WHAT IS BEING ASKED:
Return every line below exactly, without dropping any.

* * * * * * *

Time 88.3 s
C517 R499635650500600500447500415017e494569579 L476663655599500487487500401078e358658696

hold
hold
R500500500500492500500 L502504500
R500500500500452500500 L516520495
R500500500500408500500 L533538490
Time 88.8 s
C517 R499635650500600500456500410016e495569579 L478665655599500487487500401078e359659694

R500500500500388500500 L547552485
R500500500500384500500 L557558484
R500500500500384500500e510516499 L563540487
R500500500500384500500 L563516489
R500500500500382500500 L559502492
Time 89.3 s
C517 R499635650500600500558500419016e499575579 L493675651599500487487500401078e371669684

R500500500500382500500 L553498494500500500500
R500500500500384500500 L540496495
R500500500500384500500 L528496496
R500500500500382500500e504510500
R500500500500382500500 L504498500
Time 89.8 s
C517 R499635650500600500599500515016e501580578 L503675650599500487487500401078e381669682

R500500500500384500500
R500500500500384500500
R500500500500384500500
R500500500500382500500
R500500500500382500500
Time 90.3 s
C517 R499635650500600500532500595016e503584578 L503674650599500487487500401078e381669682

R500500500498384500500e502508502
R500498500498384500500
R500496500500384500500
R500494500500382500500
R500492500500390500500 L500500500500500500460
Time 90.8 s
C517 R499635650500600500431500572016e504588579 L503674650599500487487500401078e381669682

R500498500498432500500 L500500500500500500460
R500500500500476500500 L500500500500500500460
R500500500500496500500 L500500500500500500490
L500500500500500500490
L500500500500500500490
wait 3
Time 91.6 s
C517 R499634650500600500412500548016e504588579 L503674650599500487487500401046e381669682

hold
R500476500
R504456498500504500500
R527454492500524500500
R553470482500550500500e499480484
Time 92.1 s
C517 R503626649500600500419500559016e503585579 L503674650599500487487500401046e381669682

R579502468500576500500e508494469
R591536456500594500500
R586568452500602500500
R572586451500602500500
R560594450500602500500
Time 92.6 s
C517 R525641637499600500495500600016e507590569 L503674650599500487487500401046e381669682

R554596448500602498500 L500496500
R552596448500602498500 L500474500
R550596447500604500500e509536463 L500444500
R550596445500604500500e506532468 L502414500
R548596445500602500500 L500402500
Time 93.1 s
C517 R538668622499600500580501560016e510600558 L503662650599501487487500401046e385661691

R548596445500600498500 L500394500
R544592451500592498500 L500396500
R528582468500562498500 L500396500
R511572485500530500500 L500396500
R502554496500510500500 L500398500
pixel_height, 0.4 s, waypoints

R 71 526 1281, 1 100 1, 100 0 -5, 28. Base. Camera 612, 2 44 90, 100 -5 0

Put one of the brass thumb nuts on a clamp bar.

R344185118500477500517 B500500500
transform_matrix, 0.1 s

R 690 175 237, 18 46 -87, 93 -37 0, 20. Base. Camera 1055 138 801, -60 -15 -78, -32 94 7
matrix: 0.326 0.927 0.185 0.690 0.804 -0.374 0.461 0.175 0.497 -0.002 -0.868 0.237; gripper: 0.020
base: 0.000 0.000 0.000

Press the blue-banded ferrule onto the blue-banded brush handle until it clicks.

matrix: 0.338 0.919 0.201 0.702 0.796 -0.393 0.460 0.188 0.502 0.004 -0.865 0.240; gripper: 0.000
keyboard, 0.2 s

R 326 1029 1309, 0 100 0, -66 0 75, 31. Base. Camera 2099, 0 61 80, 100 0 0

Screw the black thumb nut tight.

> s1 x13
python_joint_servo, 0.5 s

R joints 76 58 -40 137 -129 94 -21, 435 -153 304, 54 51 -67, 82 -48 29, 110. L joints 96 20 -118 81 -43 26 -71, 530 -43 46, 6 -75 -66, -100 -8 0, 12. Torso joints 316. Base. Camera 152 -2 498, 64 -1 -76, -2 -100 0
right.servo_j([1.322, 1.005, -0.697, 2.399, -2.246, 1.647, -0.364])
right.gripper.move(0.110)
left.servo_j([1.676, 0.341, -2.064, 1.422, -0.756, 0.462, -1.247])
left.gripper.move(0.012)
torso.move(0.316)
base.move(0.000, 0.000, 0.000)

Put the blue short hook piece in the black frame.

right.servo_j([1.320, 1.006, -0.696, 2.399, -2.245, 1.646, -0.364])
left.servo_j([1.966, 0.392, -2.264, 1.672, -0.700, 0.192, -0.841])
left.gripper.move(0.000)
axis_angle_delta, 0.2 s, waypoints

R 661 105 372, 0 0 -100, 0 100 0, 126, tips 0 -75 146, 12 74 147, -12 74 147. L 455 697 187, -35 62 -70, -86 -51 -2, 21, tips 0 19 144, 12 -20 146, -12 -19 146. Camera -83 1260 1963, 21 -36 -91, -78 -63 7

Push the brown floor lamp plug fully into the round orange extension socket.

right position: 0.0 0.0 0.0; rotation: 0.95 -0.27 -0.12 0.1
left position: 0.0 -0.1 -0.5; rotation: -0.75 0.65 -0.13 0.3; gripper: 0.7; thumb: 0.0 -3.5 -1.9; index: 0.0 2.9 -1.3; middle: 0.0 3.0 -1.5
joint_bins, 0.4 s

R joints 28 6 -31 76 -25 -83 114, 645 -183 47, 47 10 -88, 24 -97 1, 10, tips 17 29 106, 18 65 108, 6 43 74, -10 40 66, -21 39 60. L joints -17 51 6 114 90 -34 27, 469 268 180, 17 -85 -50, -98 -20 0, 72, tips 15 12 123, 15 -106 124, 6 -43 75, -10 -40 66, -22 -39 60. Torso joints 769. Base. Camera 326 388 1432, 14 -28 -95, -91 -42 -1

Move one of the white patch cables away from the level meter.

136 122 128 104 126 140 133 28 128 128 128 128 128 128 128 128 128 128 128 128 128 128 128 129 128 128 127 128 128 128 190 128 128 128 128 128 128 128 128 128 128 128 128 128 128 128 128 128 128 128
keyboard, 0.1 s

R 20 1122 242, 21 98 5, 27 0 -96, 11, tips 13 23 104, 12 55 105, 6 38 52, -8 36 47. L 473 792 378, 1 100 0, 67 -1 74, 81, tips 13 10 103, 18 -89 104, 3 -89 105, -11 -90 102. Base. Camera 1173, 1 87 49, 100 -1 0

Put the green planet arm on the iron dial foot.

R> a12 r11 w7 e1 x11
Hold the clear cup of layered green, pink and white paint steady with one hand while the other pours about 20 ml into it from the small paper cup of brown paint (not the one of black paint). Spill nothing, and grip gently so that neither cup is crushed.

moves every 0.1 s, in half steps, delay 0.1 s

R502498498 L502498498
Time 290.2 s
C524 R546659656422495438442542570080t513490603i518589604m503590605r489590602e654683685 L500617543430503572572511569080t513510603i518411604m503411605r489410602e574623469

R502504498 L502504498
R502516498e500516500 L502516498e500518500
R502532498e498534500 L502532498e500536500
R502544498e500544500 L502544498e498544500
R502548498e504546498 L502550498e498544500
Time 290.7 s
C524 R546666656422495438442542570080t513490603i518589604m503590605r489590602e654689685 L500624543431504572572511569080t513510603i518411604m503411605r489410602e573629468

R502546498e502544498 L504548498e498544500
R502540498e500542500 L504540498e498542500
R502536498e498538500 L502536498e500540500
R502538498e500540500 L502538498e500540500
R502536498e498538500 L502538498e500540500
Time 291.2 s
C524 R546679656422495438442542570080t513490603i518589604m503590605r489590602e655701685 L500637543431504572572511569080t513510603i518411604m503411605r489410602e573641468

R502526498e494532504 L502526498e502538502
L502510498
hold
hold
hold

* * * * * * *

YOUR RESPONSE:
Time 88.3 s
C517 R499635650500600500447500415017e494569579 L476663655599500487487500401078e358658696

hold
hold
R500500500500492500500 L502504500
R500500500500452500500 L516520495
R500500500500408500500 L533538490
Time 88.8 s
C517 R499635650500600500456500410016e495569579 L478665655599500487487500401078e359659694

R500500500500388500500 L547552485
R500500500500384500500 L557558484
R500500500500384500500e510516499 L563540487
R500500500500384500500 L563516489
R500500500500382500500 L559502492
Time 89.3 s
C517 R499635650500600500558500419016e499575579 L493675651599500487487500401078e371669684

R500500500500382500500 L553498494500500500500
R500500500500384500500 L540496495
R500500500500384500500 L528496496
R500500500500382500500e504510500
R500500500500382500500 L504498500
Time 89.8 s
C517 R499635650500600500599500515016e501580578 L503675650599500487487500401078e381669682

R500500500500384500500
R500500500500384500500
R500500500500384500500
R500500500500382500500
R500500500500382500500
Time 90.3 s
C517 R499635650500600500532500595016e503584578 L503674650599500487487500401078e381669682

R500500500498384500500e502508502
R500498500498384500500
R500496500500384500500
R500494500500382500500
R500492500500390500500 L500500500500500500460
Time 90.8 s
C517 R499635650500600500431500572016e504588579 L503674650599500487487500401078e381669682

R500498500498432500500 L500500500500500500460
R500500500500476500500 L500500500500500500460
R500500500500496500500 L500500500500500500490
L500500500500500500490
L500500500500500500490
wait 3
Time 91.6 s
C517 R499634650500600500412500548016e504588579 L503674650599500487487500401046e381669682

hold
R500476500
R504456498500504500500
R527454492500524500500
R553470482500550500500e499480484
Time 92.1 s
C517 R503626649500600500419500559016e503585579 L503674650599500487487500401046e381669682

R579502468500576500500e508494469
R591536456500594500500
R586568452500602500500
R572586451500602500500
R560594450500602500500
Time 92.6 s
C517 R525641637499600500495500600016e507590569 L503674650599500487487500401046e381669682

R554596448500602498500 L500496500
R552596448500602498500 L500474500
R550596447500604500500e509536463 L500444500
R550596445500604500500e506532468 L502414500
R548596445500602500500 L500402500
Time 93.1 s
C517 R538668622499600500580501560016e510600558 L503662650599501487487500401046e385661691

R548596445500600498500 L500394500
R544592451500592498500 L500396500
R528582468500562498500 L500396500
R511572485500530500500 L500396500
R502554496500510500500 L500398500
pixel_height, 0.4 s, waypoints

R 71 526 1281, 1 100 1, 100 0 -5, 28. Base. Camera 612, 2 44 90, 100 -5 0

Put one of the brass thumb nuts on a clamp bar.

R344185118500477500517 B500500500
transform_matrix, 0.1 s

R 690 175 237, 18 46 -87, 93 -37 0, 20. Base. Camera 1055 138 801, -60 -15 -78, -32 94 7
matrix: 0.326 0.927 0.185 0.690 0.804 -0.374 0.461 0.175 0.497 -0.002 -0.868 0.237; gripper: 0.020
base: 0.000 0.000 0.000

Press the blue-banded ferrule onto the blue-banded brush handle until it clicks.

matrix: 0.338 0.919 0.201 0.702 0.796 -0.393 0.460 0.188 0.502 0.004 -0.865 0.240; gripper: 0.000
keyboard, 0.2 s

R 326 1029 1309, 0 100 0, -66 0 75, 31. Base. Camera 2099, 0 61 80, 100 0 0

Screw the black thumb nut tight.

> s1 x13
python_joint_servo, 0.5 s

R joints 76 58 -40 137 -129 94 -21, 435 -153 304, 54 51 -67, 82 -48 29, 110. L joints 96 20 -118 81 -43 26 -71, 530 -43 46, 6 -75 -66, -100 -8 0, 12. Torso joints 316. Base. Camera 152 -2 498, 64 -1 -76, -2 -100 0
right.servo_j([1.322, 1.005, -0.697, 2.399, -2.246, 1.647, -0.364])
right.gripper.move(0.110)
left.servo_j([1.676, 0.341, -2.064, 1.422, -0.756, 0.462, -1.247])
left.gripper.move(0.012)
torso.move(0.316)
base.move(0.000, 0.000, 0.000)

Put the blue short hook piece in the black frame.

right.servo_j([1.320, 1.006, -0.696, 2.399, -2.245, 1.646, -0.364])
left.servo_j([1.966, 0.392, -2.264, 1.672, -0.700, 0.192, -0.841])
left.gripper.move(0.000)
axis_angle_delta, 0.2 s, waypoints

R 661 105 372, 0 0 -100, 0 100 0, 126, tips 0 -75 146, 12 74 147, -12 74 147. L 455 697 187, -35 62 -70, -86 -51 -2, 21, tips 0 19 144, 12 -20 146, -12 -19 146. Camera -83 1260 1963, 21 -36 -91, -78 -63 7

Push the brown floor lamp plug fully into the round orange extension socket.

right position: 0.0 0.0 0.0; rotation: 0.95 -0.27 -0.12 0.1
left position: 0.0 -0.1 -0.5; rotation: -0.75 0.65 -0.13 0.3; gripper: 0.7; thumb: 0.0 -3.5 -1.9; index: 0.0 2.9 -1.3; middle: 0.0 3.0 -1.5
joint_bins, 0.4 s

R joints 28 6 -31 76 -25 -83 114, 645 -183 47, 47 10 -88, 24 -97 1, 10, tips 17 29 106, 18 65 108, 6 43 74, -10 40 66, -21 39 60. L joints -17 51 6 114 90 -34 27, 469 268 180, 17 -85 -50, -98 -20 0, 72, tips 15 12 123, 15 -106 124, 6 -43 75, -10 -40 66, -22 -39 60. Torso joints 769. Base. Camera 326 388 1432, 14 -28 -95, -91 -42 -1

Move one of the white patch cables away from the level meter.

136 122 128 104 126 140 133 28 128 128 128 128 128 128 128 128 128 128 128 128 128 128 128 129 128 128 127 128 128 128 190 128 128 128 128 128 128 128 128 128 128 128 128 128 128 128 128 128 128 128
keyboard, 0.1 s

R 20 1122 242, 21 98 5, 27 0 -96, 11, tips 13 23 104, 12 55 105, 6 38 52, -8 36 47. L 473 792 378, 1 100 0, 67 -1 74, 81, tips 13 10 103, 18 -89 104, 3 -89 105, -11 -90 102. Base. Camera 1173, 1 87 49, 100 -1 0

Put the green planet arm on the iron dial foot.

R> a12 r11 w7 e1 x11
Hold the clear cup of layered green, pink and white paint steady with one hand while the other pours about 20 ml into it from the small paper cup of brown paint (not the one of black paint). Spill nothing, and grip gently so that neither cup is crushed.

moves every 0.1 s, in half steps, delay 0.1 s

R502498498 L502498498
Time 290.2 s
C524 R546659656422495438442542570080t513490603i518589604m503590605r489590602e654683685 L500617543430503572572511569080t513510603i518411604m503411605r489410602e574623469

R502504498 L502504498
R502516498e500516500 L502516498e500518500
R502532498e498534500 L502532498e500536500
R502544498e500544500 L502544498e498544500
R502548498e504546498 L502550498e498544500
Time 290.7 s
C524 R546666656422495438442542570080t513490603i518589604m503590605r489590602e654689685 L500624543431504572572511569080t513510603i518411604m503411605r489410602e573629468

R502546498e502544498 L504548498e498544500
R502540498e500542500 L504540498e498542500
R502536498e498538500 L502536498e500540500
R502538498e500540500 L502538498e500540500
R502536498e498538500 L502538498e500540500
Time 291.2 s
C524 R546679656422495438442542570080t513490603i518589604m503590605r489590602e655701685 L500637543431504572572511569080t513510603i518411604m503411605r489410602e573641468

R502526498e494532504 L502526498e502538502
L502510498
hold
hold
hold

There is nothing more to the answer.